Primeiro apaixonada pelas paisagens e paisagistas brasileiros, como pesquisadora e artista, Ruth foi, aos poucos, refazendo sua trajetória e a de sua família durante a Segunda Guerra (1939-1945) por meio de seus desenhos. Em 2019, lançou o livro "A História de Ruth" (ed. Cultura Acadêmica), compilando gravuras e memórias.

Ruth com a maleta da época em que fugiu com a família para a Itália: memória viva

Ruth com a maleta da época em que fugiu com a família para a Itália: memória viva

Antissemitismo está no mais alto patamar desde a Segunda Guerra

Ela vê seu testemunho como uma forma de resistir ao antissemitismo, que não acabou com o fim do Terceiro Reich. De acordo com Anti-Defamation League (liga antidifamação), organização que monitora o antissemitismo no mundo, discursos e atos de ódio contra os judeus estão no mais alto patamar na Europa e nos Estados Unidos desde a Segunda Guerra. "Fico amargurada, fico desesperada", confessa.

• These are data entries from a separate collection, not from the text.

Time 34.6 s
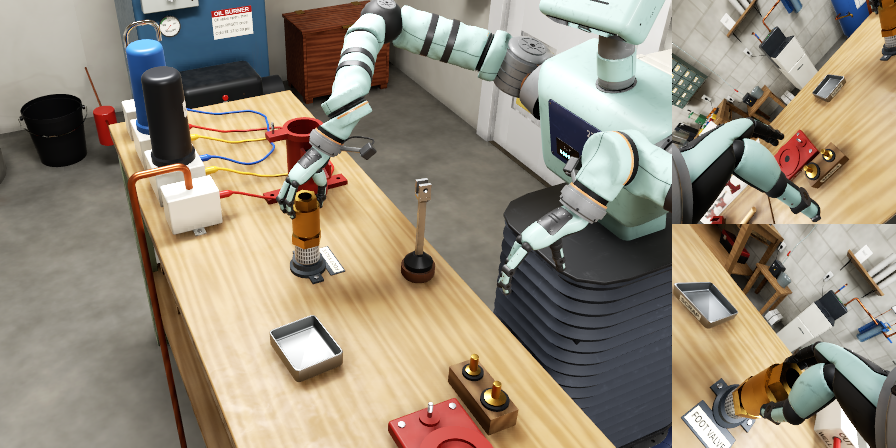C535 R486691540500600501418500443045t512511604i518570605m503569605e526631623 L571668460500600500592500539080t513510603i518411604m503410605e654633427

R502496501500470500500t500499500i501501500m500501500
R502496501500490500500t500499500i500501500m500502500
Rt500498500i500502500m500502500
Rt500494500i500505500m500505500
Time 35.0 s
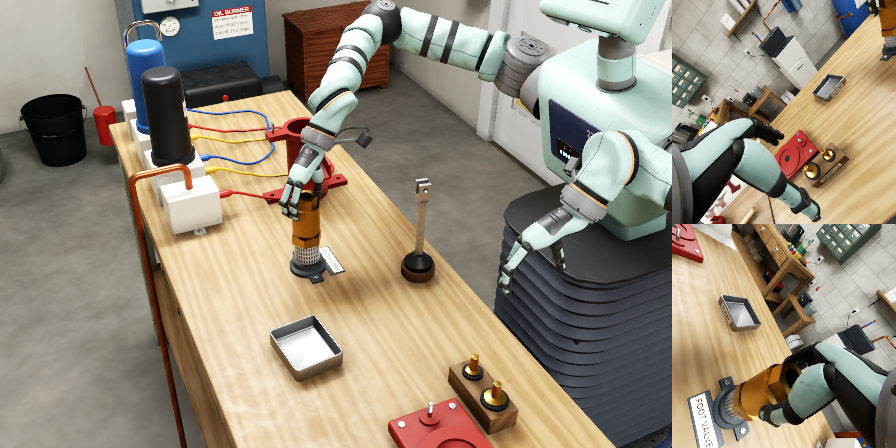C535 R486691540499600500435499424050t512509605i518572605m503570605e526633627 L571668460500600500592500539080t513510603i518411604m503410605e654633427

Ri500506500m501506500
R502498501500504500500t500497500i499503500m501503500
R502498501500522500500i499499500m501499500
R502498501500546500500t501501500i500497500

Seja por meio do restauro de peças, pelo estudo de pintores mestres dos séculos 19 e 20 ou pelas obras testemunhais, a preservação da história tem um lugar central na vida de Ruth. Foi por isso que ela se dedicou por 20 anos à criação do Museu Judaico de São Paulo, inaugurado em 2021. Uma resposta definitiva a todas as perguntas das quais tentou se esquivar, na adolescência e juventude, quando questionada sobre ser judia.

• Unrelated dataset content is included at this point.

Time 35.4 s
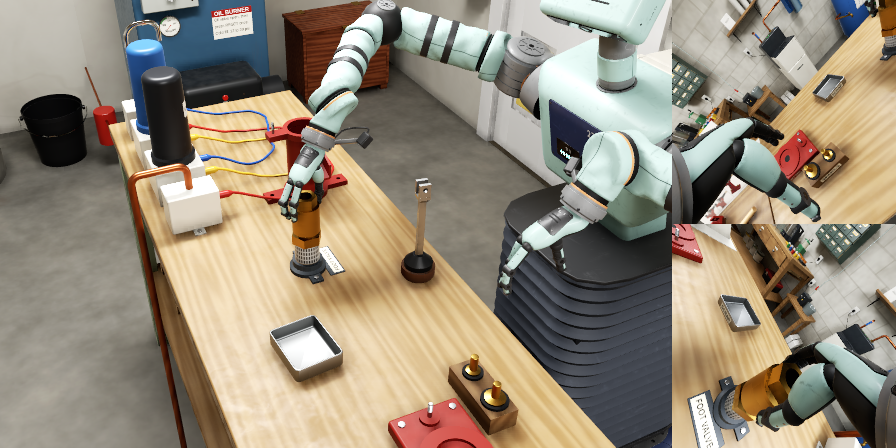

Mãe de dois filhos já casados, Ruth usava o quarto de um deles para armazenar objetos do acervo incipiente, no começo dos anos 2000. Para o Museu, Ruth doou seu acervo pessoal, incluindo um diário, objetos de uso pessoal da casa de seus pais e avós, além de uma bonequinha que sua mãe lhe deu, durante os anos de fuga, e para a qual costurou roupinhas feitas com retalhos e restos de linha de tricô. "No dia em que dei essa boneca, cheguei em casa e tive febre. Foi como abrir mão de um pedaço da minha vida", relembra.

Gravura desenhada por Ruth destaca a maleta que ela usou par guardar seus pertences, do campo de concentração até o Brasil

Gravura desenhada por Ruth destaca a maleta que ela usou par guardar seus pertences, do campo de concentração até o Brasil

Um item, contudo, permaneceu em sua casa. "Não tive coragem de doar a maletinha de vime com que viajei durante aqueles anos todos, da Iugoslávia para a Itália, até chegar no Brasil". Numa gravura que mostra o embarque no navio que levou os judeus prisioneiros para seu destino na Itália, é possível ver a mala quadrada na mão de uma menina que caminha entre pessoas que parecem desnorteadas.

Orgulhosamente brasileira desde que conquistou a nacionalidade, Ruth fala português perfeitamente. "Só os motoristas de Uber reparam que tenho sotaque, fico para morrer", fala, em meio a uma risada. Em sua casa no Paraíso, em São Paulo, comida e arte brasileira mostram o quão adaptada ela é ao país que a acolheu. Na sala, porém, sobre uma poltrona, está a maleta de vime, testemunha dos dias em que ela ainda era criança e não entendia o significado da guerra e das sucessivas mudanças a que sua família era submetida.

A maleta é um lembrete, como também é a frase do filósofo Soren Kierkegaard no prólogo do livro escrito por Ruth: "A vida só pode ser compreendida olhando-se para trás, mas só pode ser vivida olhando-se para frente".